LXXII Une noce et les conséquences d’icelle

Qu’elle est belle, la fiancée.
Comme sa paupière est baissée.
Comme son front sous le voile rougit !

Le matin, Suzanne avait été menée à l’église par son promis. Jamais on n’avait vu un plus riche ni un plus beau mariage ; la parure de la mariée avait excité l’admiration et l’envie de toutes les femmes ; les pauvres, auxquels on jeta de l’argent, frappaient le ciel de leurs bénédictions. Le repas, le bal, tout fut magnifique et enivrant.

Involontairement Magdeleine pensa à la possibilité de son mariage avec Edward. Il ne l’avait pas quittée de la journée, n’avait dansé qu’avec elle, et Suzanne lui avait dit, le soir :

« Magdeleine, une chose manque à mon bonheur, c’est de te voir aussi heureuse que moi ; écoute les conseils d’une mariée, tu sais qu’il porte bonheur… épouse Edward. »

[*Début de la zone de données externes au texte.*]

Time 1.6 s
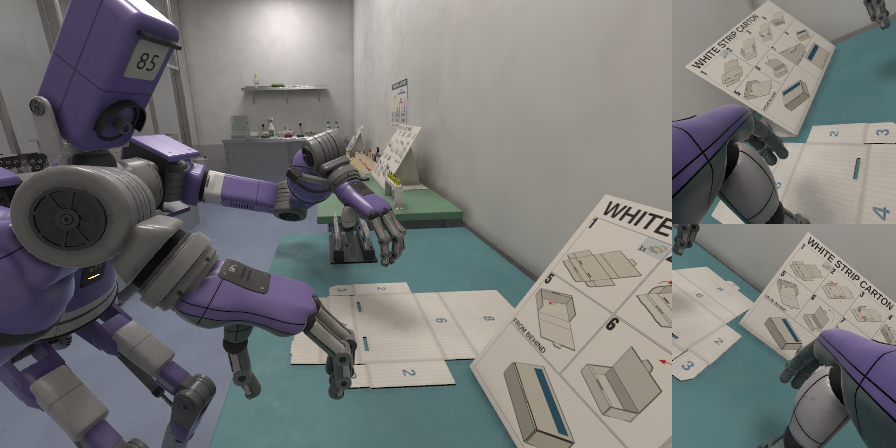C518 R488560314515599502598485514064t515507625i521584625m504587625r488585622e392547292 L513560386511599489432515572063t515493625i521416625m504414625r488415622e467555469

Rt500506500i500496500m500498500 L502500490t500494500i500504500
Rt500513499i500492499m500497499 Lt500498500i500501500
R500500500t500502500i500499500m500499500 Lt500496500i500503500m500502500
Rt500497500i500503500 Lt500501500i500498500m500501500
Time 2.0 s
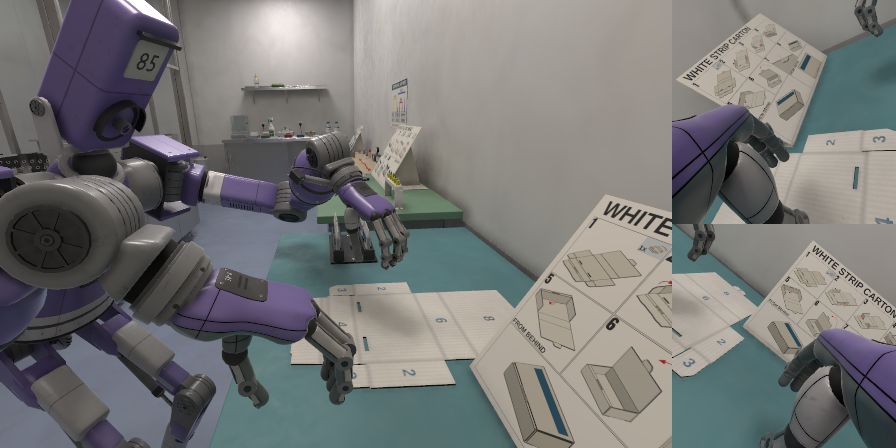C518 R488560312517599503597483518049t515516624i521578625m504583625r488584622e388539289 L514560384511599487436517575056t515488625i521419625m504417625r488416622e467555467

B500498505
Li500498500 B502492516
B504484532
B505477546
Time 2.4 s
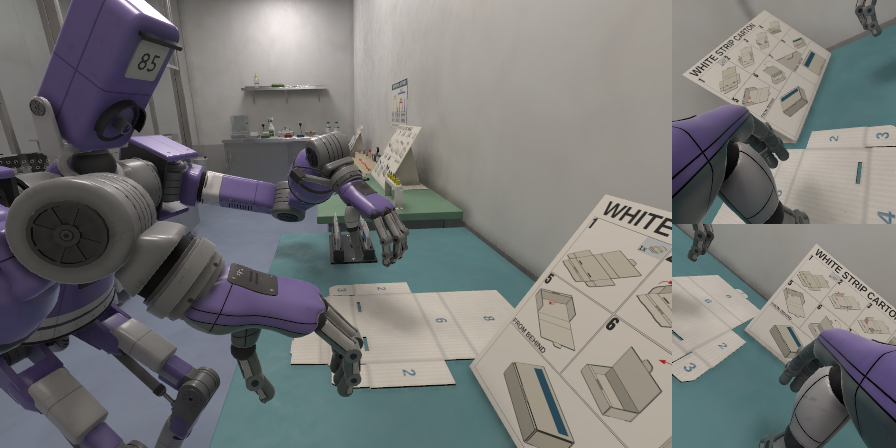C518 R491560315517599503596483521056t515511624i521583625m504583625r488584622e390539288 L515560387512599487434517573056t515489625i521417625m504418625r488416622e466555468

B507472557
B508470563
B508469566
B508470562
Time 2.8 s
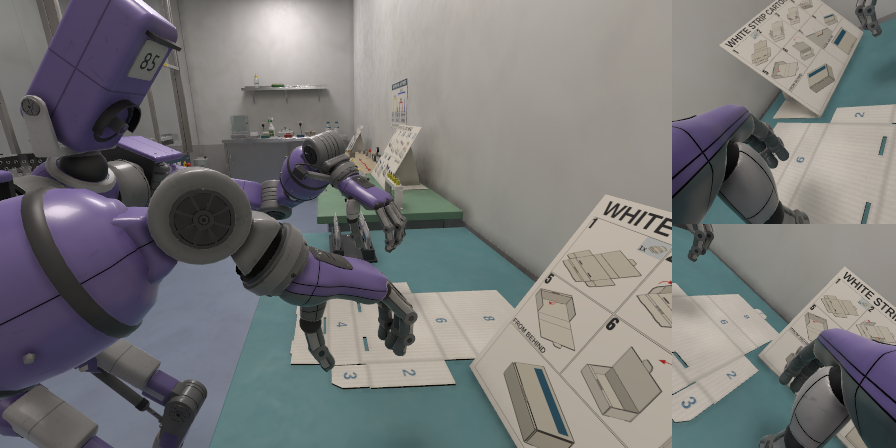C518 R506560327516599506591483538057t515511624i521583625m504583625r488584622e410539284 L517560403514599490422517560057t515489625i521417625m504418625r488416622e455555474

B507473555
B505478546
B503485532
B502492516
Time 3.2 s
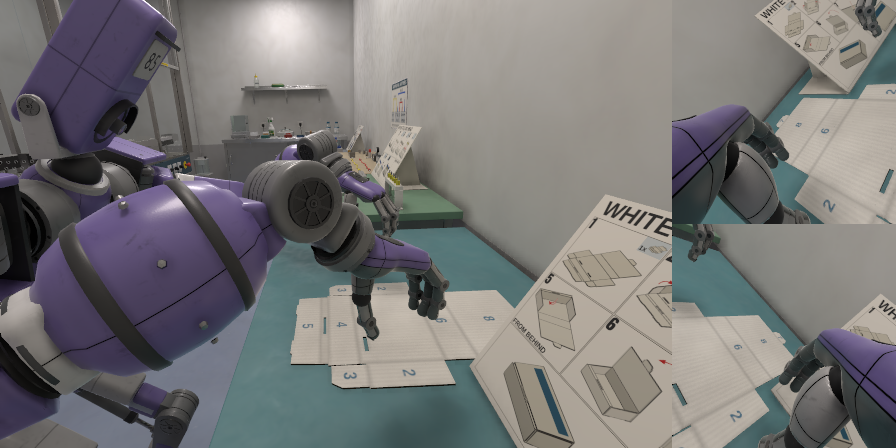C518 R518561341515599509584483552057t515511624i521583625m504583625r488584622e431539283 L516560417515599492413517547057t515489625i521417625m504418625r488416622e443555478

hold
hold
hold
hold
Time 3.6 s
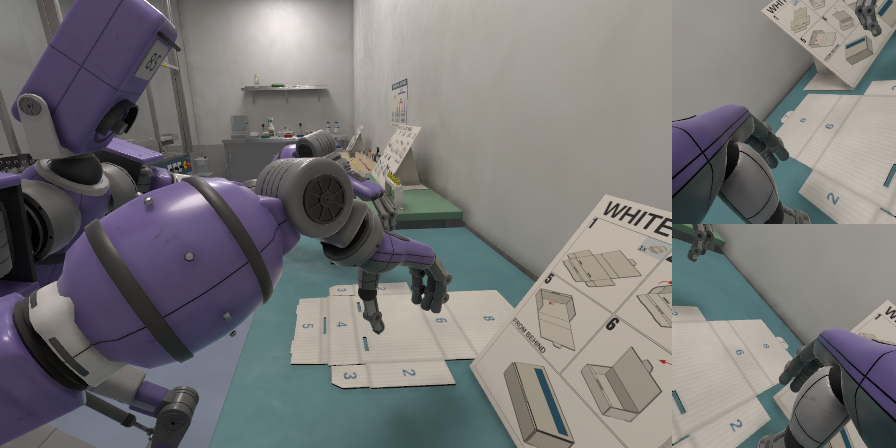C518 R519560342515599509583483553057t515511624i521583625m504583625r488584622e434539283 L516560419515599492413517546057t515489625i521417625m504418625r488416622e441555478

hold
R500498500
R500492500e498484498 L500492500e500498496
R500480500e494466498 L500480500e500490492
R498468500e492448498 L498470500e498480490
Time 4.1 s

La nuit, Magdeleine ne put dormir. Suzanne n’était plus une jeune fille, d’autres soins allaient s’emparer de son cœur ; son amitié ne pourrait plus suffire à Magdeleine ; elle allait tristement retourner à la campagne avec son père ; d’autre part, on ne laissait plus arriver jusqu’à elle aucune lettre de Stephen, et tout la portait à croire que la résolution qu’il avait annoncée était immuable. Suzanne lui avait fait voir ce qu’il y avait d’exagéré dans Stephen, et Magdeleine, qui, par elle-même, n’avait guère d’exaltation que celle qu’il lui communiquait, avait déjà perdu une sorte d’admiration pour son caractère, et n’avait plus rien qui l’attachât à lui que la crainte de le rendre malheureux, et cette sorte de jouissance qu’éprouvent les âmes nobles à faire un sacrifice. Ainsi, si Stephen s’était présenté alors, et que M. Müller y eût consenti, il l’eût nécessairement épousée, quelque triste que fût devenu pour elle l’aspect de la médiocrité.

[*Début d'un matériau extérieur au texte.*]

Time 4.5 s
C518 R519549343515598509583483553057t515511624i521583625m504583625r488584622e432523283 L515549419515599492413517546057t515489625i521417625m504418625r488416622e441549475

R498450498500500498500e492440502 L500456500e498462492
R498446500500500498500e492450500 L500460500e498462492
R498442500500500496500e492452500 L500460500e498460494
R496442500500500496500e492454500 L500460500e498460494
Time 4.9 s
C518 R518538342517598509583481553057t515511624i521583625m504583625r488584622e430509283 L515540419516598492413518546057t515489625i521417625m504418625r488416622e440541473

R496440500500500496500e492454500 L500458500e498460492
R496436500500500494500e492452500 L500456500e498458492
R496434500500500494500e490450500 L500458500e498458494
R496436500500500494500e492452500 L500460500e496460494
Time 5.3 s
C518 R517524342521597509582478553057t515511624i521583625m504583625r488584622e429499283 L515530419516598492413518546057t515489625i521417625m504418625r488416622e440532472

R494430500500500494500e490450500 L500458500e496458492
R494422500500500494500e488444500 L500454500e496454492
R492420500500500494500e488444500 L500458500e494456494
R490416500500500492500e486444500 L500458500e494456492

Mais, à quelque temps de là, Suzanne prit une nouvelle femme de chambre. Edward la reconnut chez son ami et la fit parler : c’était cette jolie Marie qui avait donné de si vifs désirs à Stephen.

Autant les femmes sont discrètes sur l’amour qu’elles ont couronné, autant elles aiment à parler de celui qu’elles n’ont pas partagé. C’est une vertu facile dont on aime à se parer ; d’ailleurs, la petite avait été un peu piquée de la maladresse de Stephen, non qu’elle l’aimât, mais une sorte de caprice la portait vers lui, et elle narra comme quoi il avait été fort amoureux d’elle et lui avait fait longtemps la cour.

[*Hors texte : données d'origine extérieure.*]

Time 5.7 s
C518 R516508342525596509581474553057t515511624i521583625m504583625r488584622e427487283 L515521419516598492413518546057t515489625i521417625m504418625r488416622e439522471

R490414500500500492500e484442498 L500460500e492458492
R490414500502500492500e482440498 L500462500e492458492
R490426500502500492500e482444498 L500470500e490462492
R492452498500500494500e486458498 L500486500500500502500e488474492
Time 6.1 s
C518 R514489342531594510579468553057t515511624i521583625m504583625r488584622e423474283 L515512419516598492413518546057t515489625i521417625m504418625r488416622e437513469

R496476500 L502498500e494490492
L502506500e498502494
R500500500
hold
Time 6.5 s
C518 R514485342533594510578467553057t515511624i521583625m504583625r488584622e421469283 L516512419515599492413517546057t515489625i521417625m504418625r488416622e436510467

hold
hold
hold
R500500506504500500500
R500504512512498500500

Ce fut un coup mortel pour Stephen. Suzanne profita de cet incident et en tira tout le parti possible. Magdeleine vit alors que Stephen pouvait vivre sans elle, et qu’il avait d’autres amours pour son cœur. Elle était humiliée surtout de la rivale qu’elle avait eue, et un jour, cédant aux sollicitations de Suzanne et de son père, elle donna son consentement à son union avec Edward, se persuadant que c’était par dépit et pour se venger de Stephen. Mais, quoique ce sentiment fût pour quelque chose dans sa détermination, il n’était pas seul. Edward était plus pourvu que Stephen de tous les avantages extérieurs ; son esprit était plus léger et plus gracieux. Stephen n’avait pour lui que sa nature poétique, mais son amour pour Marie tuait dans l’esprit de Magdeleine toute cette poésie, et d’ailleurs, à son insu, la fortune était pour elle devenue un besoin.

M. Müller et sa fille partirent pour leur maison. Il fut décidé que Suzanne et son mari, avec Edward, iraient passer avec eux les jours qui précéderaient le mariage.